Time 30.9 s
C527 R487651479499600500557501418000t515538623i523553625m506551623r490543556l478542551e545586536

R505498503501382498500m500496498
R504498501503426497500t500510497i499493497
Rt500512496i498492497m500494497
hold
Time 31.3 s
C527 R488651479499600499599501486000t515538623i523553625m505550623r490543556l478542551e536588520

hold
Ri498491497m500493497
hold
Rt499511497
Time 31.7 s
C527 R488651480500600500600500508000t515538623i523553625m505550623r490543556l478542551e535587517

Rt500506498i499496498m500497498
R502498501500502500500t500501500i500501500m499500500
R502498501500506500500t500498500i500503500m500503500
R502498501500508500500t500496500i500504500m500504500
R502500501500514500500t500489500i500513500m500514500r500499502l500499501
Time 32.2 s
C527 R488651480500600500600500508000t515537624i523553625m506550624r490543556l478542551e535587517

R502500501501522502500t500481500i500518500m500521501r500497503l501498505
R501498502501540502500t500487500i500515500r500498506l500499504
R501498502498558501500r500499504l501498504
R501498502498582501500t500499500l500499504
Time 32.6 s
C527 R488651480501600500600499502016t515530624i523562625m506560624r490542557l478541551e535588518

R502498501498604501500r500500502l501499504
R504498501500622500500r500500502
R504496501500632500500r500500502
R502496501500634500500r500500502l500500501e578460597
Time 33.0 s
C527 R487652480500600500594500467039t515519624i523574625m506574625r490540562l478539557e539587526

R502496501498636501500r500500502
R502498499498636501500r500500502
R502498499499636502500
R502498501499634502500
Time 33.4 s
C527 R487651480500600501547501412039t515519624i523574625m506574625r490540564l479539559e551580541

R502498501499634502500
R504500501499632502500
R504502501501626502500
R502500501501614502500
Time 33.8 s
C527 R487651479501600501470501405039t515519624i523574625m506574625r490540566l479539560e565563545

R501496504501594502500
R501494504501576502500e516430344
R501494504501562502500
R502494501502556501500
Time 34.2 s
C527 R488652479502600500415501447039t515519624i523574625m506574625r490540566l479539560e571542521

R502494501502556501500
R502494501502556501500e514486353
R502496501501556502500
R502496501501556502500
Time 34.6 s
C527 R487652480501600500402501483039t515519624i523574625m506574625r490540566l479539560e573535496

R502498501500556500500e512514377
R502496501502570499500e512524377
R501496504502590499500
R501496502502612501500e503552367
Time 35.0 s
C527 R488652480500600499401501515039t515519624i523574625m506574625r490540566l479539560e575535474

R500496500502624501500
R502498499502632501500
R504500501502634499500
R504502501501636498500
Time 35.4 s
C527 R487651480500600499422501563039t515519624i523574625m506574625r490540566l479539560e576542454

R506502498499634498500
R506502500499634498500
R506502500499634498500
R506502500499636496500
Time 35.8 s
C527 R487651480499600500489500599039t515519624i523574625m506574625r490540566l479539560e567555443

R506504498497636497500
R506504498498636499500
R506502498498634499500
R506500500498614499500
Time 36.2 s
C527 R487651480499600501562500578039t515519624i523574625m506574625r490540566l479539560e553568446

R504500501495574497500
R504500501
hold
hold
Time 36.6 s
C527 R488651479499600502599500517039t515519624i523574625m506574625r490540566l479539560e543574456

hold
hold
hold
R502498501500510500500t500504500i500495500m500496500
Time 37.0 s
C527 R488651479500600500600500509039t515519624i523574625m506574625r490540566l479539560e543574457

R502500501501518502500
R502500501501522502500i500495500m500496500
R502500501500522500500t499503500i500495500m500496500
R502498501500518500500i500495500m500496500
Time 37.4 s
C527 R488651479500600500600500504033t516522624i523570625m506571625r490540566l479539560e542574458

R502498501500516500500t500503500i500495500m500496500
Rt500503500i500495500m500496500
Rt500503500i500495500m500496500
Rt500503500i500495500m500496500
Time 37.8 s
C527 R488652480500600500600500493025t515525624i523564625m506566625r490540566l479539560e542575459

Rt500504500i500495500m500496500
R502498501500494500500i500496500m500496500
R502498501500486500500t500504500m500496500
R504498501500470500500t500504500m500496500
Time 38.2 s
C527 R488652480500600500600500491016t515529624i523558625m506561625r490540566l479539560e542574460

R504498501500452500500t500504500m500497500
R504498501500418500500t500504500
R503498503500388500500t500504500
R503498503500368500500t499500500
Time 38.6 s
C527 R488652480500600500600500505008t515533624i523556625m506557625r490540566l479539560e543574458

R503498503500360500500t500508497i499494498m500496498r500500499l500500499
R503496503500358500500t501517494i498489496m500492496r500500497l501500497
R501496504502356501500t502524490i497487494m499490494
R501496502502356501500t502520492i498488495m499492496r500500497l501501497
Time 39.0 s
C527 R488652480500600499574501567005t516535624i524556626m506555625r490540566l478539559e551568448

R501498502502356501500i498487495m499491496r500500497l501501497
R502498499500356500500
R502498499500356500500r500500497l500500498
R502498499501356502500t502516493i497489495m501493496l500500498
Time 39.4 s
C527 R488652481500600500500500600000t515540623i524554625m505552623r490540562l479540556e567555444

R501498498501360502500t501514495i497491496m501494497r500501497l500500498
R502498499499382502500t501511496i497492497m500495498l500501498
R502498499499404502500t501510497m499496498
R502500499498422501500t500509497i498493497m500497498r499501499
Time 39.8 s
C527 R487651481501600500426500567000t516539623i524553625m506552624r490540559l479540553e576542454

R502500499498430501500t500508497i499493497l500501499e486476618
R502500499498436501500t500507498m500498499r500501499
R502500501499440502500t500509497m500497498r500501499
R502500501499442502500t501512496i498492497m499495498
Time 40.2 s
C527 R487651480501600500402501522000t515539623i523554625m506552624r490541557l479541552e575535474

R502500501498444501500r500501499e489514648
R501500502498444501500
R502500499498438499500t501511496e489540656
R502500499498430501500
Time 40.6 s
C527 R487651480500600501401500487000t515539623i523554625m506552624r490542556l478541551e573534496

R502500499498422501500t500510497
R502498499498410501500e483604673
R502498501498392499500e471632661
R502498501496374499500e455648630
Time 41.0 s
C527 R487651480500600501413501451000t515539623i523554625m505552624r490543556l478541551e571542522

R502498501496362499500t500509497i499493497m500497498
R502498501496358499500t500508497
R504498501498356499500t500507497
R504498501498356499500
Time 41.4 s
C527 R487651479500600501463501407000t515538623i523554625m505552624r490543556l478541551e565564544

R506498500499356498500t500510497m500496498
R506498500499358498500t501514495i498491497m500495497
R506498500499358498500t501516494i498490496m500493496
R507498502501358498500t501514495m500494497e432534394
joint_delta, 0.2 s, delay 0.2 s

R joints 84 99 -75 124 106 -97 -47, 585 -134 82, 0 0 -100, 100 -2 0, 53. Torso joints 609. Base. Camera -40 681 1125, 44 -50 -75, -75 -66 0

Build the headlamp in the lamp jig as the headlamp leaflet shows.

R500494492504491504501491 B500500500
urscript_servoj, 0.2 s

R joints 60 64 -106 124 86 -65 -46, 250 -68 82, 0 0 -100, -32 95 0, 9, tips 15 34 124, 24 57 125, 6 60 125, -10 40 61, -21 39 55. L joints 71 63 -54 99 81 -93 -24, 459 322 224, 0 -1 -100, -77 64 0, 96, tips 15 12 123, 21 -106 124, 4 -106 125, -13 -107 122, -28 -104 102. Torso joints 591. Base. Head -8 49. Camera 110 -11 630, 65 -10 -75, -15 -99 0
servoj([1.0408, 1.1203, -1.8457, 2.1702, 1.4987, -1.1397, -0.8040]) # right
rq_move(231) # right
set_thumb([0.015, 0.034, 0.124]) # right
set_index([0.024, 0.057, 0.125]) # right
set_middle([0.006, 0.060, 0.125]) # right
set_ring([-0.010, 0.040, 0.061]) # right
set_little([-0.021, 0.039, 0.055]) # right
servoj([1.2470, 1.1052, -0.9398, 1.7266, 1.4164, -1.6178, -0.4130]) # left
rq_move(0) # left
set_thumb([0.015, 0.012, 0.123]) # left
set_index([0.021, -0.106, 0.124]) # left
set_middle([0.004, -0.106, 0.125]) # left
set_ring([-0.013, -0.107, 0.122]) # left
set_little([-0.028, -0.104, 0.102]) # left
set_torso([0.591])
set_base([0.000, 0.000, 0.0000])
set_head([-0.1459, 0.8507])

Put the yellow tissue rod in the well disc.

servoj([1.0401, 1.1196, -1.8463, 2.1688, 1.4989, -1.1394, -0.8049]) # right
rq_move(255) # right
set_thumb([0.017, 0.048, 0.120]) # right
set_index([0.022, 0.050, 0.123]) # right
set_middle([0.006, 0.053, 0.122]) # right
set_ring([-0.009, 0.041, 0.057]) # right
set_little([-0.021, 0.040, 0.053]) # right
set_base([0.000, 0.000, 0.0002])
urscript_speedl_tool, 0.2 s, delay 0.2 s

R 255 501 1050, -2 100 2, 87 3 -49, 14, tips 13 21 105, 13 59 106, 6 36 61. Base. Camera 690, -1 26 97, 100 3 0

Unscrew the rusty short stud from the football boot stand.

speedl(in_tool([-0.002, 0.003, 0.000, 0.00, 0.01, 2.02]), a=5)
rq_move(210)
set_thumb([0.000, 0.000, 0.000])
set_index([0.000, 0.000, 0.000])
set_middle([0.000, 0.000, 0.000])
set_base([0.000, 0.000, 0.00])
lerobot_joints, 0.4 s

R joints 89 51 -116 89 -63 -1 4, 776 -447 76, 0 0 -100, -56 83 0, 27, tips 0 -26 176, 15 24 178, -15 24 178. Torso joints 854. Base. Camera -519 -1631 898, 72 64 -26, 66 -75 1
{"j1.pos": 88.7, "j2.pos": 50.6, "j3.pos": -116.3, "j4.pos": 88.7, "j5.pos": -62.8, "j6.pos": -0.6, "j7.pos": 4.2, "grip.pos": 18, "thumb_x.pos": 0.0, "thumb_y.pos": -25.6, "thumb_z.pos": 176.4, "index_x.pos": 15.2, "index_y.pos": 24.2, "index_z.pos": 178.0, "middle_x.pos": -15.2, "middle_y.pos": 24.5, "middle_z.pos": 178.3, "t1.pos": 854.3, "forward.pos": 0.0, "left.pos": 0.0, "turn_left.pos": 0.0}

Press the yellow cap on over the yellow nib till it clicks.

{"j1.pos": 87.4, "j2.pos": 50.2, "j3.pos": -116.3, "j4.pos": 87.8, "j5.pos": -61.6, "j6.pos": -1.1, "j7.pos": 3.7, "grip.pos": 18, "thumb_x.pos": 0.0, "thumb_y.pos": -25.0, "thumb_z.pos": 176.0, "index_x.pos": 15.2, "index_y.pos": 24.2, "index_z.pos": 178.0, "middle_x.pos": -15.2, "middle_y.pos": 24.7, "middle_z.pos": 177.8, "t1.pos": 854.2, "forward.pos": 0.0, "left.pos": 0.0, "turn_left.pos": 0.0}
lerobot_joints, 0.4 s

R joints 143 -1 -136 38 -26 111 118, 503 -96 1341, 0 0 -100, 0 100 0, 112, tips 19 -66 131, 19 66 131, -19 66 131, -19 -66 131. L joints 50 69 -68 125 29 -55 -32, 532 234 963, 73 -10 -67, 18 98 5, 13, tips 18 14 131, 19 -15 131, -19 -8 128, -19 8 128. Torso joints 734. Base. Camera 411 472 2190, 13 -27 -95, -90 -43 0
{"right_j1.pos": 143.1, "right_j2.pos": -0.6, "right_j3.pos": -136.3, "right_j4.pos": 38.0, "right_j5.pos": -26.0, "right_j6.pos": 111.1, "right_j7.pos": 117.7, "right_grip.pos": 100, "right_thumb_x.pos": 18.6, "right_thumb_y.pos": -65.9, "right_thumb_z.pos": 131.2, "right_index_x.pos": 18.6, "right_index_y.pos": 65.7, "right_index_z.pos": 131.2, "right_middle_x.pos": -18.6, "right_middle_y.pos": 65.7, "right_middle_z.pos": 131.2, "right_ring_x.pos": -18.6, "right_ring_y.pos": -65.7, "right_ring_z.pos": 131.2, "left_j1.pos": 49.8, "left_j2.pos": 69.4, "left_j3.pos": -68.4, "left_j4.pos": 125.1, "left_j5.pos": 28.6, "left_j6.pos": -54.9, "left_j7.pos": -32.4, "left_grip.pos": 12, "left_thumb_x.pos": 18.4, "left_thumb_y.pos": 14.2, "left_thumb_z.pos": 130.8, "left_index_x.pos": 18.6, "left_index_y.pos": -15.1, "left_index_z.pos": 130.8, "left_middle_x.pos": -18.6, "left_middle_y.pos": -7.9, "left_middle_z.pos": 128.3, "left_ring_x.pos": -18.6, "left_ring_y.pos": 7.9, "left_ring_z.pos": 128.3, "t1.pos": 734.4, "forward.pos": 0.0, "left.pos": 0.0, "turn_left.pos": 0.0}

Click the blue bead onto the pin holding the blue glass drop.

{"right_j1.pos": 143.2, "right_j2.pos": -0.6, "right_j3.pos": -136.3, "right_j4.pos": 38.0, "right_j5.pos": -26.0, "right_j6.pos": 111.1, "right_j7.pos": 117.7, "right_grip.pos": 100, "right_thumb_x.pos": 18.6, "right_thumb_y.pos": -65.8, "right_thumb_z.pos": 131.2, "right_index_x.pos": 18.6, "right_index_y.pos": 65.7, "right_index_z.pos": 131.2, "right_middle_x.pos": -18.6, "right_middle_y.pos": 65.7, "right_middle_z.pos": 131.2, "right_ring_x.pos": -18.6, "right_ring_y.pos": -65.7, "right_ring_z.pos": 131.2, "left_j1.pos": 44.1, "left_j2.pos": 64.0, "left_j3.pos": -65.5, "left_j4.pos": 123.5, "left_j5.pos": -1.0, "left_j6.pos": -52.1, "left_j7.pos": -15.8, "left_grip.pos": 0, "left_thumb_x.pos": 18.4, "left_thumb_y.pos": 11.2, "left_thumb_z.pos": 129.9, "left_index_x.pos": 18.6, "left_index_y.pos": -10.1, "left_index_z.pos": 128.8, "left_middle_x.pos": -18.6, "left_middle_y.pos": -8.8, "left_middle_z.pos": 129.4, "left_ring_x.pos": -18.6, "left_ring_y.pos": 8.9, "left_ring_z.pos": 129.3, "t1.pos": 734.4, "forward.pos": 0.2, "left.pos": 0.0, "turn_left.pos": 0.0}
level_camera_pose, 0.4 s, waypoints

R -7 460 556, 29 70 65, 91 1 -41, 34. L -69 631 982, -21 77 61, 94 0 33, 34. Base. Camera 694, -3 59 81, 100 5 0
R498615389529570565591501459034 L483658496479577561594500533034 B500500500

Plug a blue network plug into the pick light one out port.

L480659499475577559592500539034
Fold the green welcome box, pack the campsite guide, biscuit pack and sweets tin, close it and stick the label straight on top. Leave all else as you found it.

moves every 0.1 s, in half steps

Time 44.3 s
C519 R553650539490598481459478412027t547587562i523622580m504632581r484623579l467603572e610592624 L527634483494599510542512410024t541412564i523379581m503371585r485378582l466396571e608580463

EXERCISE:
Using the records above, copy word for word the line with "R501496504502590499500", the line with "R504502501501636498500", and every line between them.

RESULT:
R501496504502590499500
R501496502502612501500e503552367
Time 35.0 s
C527 R488652480500600499401501515039t515519624i523574625m506574625r490540566l479539560e575535474

R500496500502624501500
R502498499502632501500
R504500501502634499500
R504502501501636498500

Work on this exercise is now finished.